Simplified clotting cascade and the influence of vitamin K antagonists.

It was the aim of our investigation to find out in how many cases INR is found to be out of its upper target range and needs to be corrected by either dose adjustment or administration of antagonists. In the period between March 2007 and April 2008 all patients presenting with epistaxis at the ear, nose, and throat department of the University Hospital of Zurich were enrolled in a prospective data collection evaluating ASA impact on epistaxis. ⁴ The local ethical committee approved the study. The exact treatments of this group of epistaxis patients are described elsewhere. ⁵ Blood testing including INR was done whenever feasible. Five hundred ninety-one records were electronically stored. The INR was tested in 541 cases (92%). One hundred sixteen cases (20%) were identified to be anticoagulated, with only seven patients (1%) also taking ASA. Because most indications of anticoagulants have a target INR of 2–3.5, we decided to analyze how many patients were overly anticoagulated. In 19 cases (18 patients) the INR was ≥3.5 with a median of 4.3 and a range of 3.5–8. Anterior bleeding was found in 14 (74%) of cases with an INR ≥ 3.5, whereas bleeding was localized anteriorly in 63 (70%) of the cases with an INR < 3.5, with no significant differences (p = 9.8). Although clotting factors were not required, the adjustment of the dosage was always indicated and in severe cases vitamin K administration was performed.

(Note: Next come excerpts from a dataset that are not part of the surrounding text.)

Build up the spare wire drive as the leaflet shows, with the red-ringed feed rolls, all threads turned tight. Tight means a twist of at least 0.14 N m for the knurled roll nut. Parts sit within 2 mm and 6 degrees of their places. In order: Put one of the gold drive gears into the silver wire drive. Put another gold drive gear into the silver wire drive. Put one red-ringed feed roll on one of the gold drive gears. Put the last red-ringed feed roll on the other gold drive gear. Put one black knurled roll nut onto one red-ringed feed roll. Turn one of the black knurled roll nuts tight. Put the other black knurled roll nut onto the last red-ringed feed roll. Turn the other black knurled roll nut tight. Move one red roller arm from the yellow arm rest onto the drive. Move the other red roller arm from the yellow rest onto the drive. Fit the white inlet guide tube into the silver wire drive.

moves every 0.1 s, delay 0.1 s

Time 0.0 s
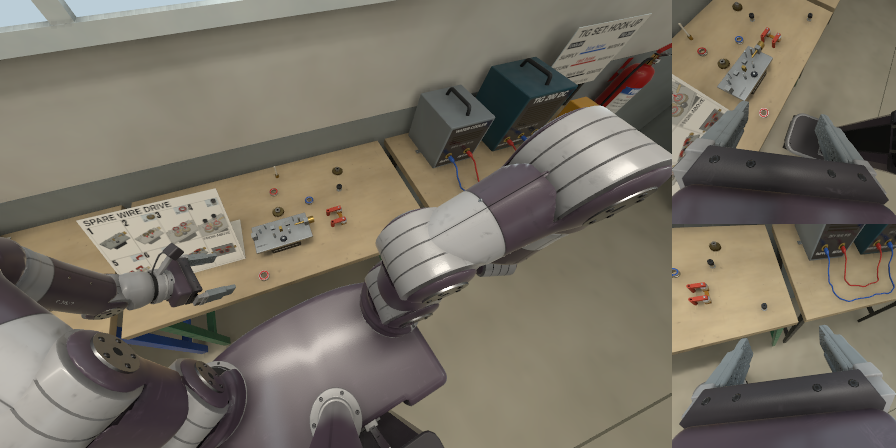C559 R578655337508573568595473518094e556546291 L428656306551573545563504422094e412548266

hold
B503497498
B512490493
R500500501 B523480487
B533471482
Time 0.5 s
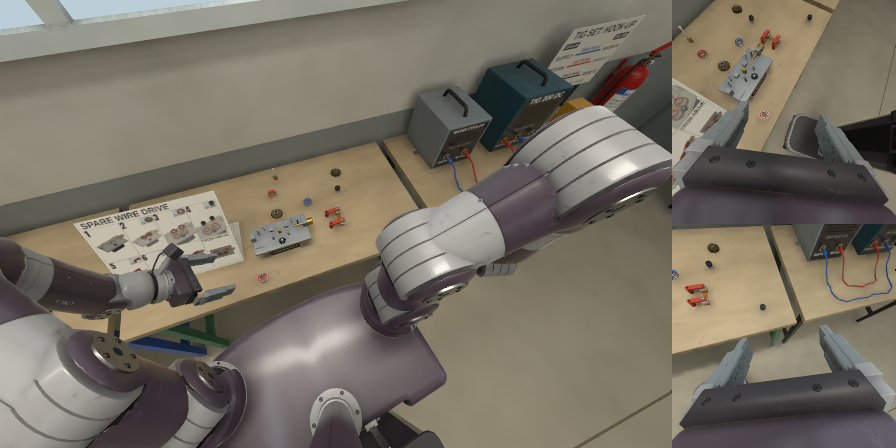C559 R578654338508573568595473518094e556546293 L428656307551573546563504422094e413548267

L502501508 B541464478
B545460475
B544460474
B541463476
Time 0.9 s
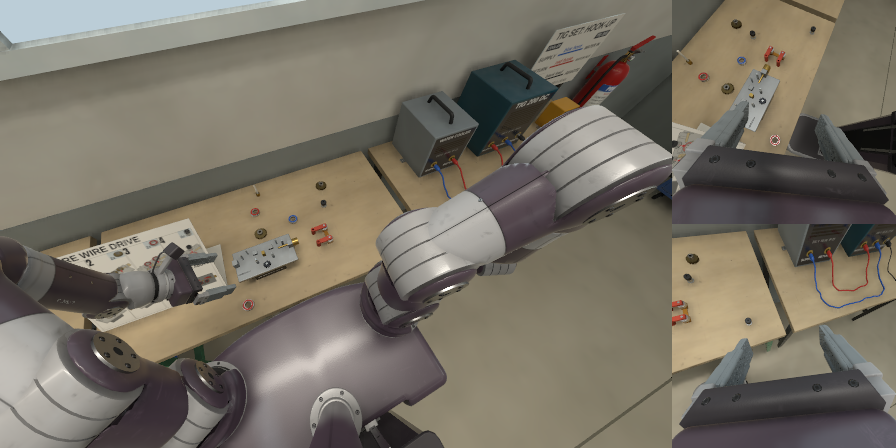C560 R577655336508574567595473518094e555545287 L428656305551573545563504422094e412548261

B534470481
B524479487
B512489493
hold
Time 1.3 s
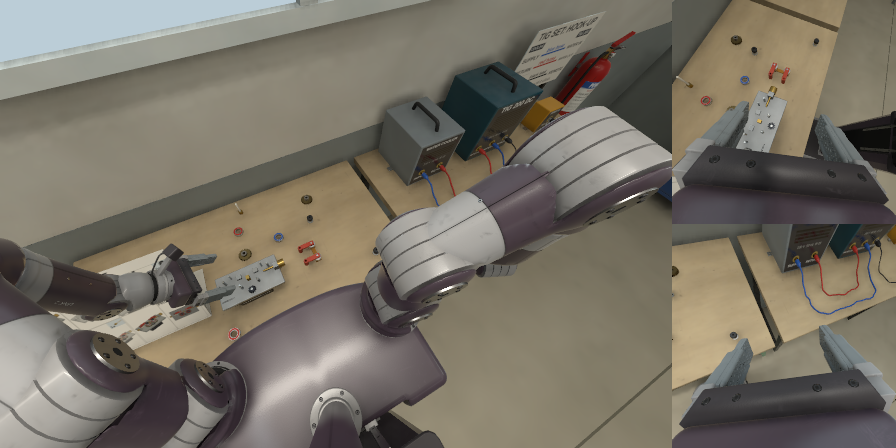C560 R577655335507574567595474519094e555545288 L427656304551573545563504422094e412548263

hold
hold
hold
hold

Because it is impossible to gather an adequate control group in the hospital setting to compare our population to an anticoagulated nonepistaxis cohort we are only able to compare it with published Swiss data on self-management of anticoagulation. ⁶ Fritschi et al. found their patients to be in the target range (INR, 2–4.5) in 91.4%. In our group this was only the case in 68% (estimation from published data, ⁶ p < 0.001).

To our knowledge, this is the first investigation of a large epistaxis cohort concentrating on the indication of clotting analyses in anticoagulated patients.

Our findings strongly support prothrombin time testing, because an uncontrolled INR was found in >16% of anticoagulated epistaxis patients. Although it is impossible to tell whether overanticoagulation was the cause of epistaxis, it requires medical action in any case. In view of potential other bleeding risks, anticoagulation should be kept in target ranges.

In conclusion, we strongly recommend prothrombin time and INR testing in all epistaxis patients taking any vitamin K antagonists in order to take appropriate action in those who are not within optimal target value ranges.